A Review of The Grapes of Wrath | Teen Ink

A Review of The Grapes of Wrath

July 8, 2023
By JerryPan0208 BRONZE, San Ramon, California
JerryPan0208 BRONZE, San Ramon, California
1 article 0 photos 0 comments

The Grapes of Wrath by John Steinbeck is a classic novel about the movement of thousands of men and women during the Dust Bowl migration in the 1930s. It explains the hardships and life of the farmland people who had to work hard each day to provide food for their families. One family in Oklahoma, the Joad family, lives on a family farm and is forced off it. They travel to the West and the promised lands of California.

One theme in the book is that people need to stay together to survive, and they’ll do anything to survive together. One example is the Joad and the Wilson family. When the two families met, they became one family quickly sharing their hardships and helping each other out. Grandpa gets sick and the Wilsons offer a tent for him to sleep in. Though Grandpa died, the Wilsons did try to help. “‘How’d you like ta come in our tent?’ she asked.’ You kin lay down on our mattress an’ rest’”(338). When the Wilsons offered their tent to Grandpa, the Joad, and Wilson Family became one family. The Joad’s then offered to fix the Wilsons' broken car, and later, they drove together down the road. This is because when they were two separate families, they were struggling to survive by themselves. But being helped them survive better and make new friends and family.

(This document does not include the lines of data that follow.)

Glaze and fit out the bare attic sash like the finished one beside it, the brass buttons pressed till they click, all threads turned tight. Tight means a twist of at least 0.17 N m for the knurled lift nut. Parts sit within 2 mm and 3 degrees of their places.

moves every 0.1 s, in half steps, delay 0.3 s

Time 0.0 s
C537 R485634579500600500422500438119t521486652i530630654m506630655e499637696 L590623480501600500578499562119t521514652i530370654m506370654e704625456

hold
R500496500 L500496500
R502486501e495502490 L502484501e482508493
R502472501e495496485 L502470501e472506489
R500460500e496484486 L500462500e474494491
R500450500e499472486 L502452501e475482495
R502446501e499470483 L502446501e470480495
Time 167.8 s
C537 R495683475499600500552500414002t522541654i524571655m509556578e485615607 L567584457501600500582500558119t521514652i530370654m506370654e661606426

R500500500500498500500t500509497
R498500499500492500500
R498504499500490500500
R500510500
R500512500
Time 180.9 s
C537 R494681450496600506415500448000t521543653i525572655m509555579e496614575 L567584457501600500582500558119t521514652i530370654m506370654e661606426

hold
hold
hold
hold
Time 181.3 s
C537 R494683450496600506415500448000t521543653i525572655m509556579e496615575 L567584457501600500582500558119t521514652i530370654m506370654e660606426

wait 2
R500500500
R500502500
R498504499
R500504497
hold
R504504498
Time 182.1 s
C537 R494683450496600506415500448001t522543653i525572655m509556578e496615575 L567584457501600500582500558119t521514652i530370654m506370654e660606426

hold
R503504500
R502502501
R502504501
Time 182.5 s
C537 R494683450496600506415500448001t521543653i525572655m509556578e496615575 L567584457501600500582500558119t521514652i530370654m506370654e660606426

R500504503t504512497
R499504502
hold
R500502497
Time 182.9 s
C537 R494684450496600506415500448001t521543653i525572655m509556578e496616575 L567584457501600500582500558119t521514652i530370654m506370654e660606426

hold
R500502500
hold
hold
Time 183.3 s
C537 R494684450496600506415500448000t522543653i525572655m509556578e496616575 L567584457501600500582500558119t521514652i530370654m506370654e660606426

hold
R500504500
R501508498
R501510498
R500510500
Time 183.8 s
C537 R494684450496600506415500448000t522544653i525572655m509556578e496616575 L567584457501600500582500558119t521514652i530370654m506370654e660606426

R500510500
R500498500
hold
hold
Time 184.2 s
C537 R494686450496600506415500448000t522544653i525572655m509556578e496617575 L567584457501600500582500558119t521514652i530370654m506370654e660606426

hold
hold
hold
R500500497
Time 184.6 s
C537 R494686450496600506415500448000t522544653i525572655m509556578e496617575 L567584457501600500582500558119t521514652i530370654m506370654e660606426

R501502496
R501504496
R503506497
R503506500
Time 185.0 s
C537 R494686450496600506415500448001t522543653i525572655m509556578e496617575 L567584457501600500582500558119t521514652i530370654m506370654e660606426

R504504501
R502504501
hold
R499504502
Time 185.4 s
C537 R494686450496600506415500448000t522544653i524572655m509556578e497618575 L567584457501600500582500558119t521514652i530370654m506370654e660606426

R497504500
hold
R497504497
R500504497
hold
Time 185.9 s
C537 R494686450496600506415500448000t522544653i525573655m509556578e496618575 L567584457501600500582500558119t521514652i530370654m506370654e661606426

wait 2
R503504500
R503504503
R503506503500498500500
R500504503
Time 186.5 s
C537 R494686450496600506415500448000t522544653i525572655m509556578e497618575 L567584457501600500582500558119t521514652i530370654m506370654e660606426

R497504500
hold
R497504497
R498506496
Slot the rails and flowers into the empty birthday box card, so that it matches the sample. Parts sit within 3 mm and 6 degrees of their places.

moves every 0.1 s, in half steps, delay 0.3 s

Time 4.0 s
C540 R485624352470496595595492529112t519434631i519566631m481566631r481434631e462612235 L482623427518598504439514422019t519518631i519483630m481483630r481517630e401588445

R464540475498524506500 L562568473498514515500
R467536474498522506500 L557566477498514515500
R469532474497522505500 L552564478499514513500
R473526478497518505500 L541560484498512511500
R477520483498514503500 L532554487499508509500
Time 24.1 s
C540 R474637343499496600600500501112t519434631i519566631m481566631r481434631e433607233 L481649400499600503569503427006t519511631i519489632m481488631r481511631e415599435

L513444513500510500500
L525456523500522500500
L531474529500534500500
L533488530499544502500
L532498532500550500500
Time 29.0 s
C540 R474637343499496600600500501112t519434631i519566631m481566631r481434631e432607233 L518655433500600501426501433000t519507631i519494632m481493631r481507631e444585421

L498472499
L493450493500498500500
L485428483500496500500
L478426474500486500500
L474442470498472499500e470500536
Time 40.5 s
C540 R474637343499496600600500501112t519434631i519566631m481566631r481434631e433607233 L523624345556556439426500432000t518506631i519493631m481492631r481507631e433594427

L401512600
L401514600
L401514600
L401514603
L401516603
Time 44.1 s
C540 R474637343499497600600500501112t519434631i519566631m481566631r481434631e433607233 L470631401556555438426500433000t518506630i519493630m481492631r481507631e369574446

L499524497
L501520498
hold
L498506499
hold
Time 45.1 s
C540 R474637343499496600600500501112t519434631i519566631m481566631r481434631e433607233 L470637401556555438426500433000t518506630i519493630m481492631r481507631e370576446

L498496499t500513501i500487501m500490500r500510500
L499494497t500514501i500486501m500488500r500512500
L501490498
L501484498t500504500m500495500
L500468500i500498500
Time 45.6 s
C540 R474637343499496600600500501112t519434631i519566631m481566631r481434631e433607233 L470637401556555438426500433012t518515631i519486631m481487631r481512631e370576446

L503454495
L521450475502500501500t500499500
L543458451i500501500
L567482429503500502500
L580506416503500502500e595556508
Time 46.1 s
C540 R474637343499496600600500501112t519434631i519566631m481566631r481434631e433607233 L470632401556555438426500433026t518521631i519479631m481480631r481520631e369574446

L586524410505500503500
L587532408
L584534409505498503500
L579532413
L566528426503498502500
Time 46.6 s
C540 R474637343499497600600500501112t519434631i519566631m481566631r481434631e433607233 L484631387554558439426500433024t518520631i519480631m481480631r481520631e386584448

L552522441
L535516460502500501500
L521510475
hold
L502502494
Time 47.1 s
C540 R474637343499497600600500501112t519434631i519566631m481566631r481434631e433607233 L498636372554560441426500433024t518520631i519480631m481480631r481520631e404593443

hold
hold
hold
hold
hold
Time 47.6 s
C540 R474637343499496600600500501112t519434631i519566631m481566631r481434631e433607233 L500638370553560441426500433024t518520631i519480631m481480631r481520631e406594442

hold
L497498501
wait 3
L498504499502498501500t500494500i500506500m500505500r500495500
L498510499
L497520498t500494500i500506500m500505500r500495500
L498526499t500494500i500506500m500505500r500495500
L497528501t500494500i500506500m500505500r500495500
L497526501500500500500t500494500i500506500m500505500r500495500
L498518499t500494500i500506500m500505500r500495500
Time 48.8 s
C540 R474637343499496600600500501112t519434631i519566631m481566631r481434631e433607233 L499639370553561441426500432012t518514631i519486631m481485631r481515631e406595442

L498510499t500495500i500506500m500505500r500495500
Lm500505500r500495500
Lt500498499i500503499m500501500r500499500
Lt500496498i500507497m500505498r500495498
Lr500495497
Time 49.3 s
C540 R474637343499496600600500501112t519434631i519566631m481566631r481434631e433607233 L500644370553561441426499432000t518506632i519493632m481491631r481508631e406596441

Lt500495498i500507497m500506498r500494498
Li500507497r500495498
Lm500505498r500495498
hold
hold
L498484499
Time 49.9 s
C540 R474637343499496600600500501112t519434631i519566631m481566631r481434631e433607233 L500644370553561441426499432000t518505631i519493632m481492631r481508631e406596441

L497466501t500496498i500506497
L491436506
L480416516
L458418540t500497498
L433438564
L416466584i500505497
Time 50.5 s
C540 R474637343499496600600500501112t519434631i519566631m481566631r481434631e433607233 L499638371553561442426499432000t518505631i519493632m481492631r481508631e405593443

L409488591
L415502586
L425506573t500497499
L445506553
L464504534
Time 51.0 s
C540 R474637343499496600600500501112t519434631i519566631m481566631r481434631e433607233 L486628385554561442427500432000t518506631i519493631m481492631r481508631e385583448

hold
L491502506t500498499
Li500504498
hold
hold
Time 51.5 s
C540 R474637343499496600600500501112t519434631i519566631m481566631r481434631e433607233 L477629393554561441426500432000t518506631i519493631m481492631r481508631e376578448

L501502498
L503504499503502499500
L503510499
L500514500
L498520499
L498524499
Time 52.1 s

  Another theme that can be derived from this book is that humans will do anything to survive and gain money. The Joad family went to work for people paying 5 cents a box of peaches picked. When they get there, they start to work. Later Tom meets Casy, an old friend of theirs. Casy tells Toms that they were promised 5 cents a box, and when they got there, they were getting paid 2.5 cents a box. This caused Casy and a lot of other people to go on strike. When the Joads went, they were getting paid 5 cents a box, but when Casy was murdered, and the strike stopped, the Joads were getting paid 2.5 cents a box. “‘Lookie, Tom,’ he (Casy) said at last, ‘We come to work there. They says it’s gonna be fi’ cents. There was a hell of a lot of us. We got there an’ they says they’re payin’ two an’ a half cents’” (763). This shows that the people were trying to get the maximum money with the least amount they were paying to their employees. This caused the Joad family to move somewhere else for a better paying job. They moved to a cotton picking place where they can make enough money for everyone to eat. 

The book Grapes of Wrath is a classic book that many have read. It shows the readers how difficult it was to live in the 1930s and how ruthless people with money are. People just take the land for their own needs without paying anything back. An example of this was when at the beginning of the book, farmers were forced off of their land by a bank. “The bank told him, ‘Clear those people out or it’s your job’”(165). This shows that people are ruthless at getting what they want. I would recommend this book for people interested in what life was like for farmland people during the first great depression. This book also shows the evil of man’s greed for money, doing whatever it takes to get the most money with the least work.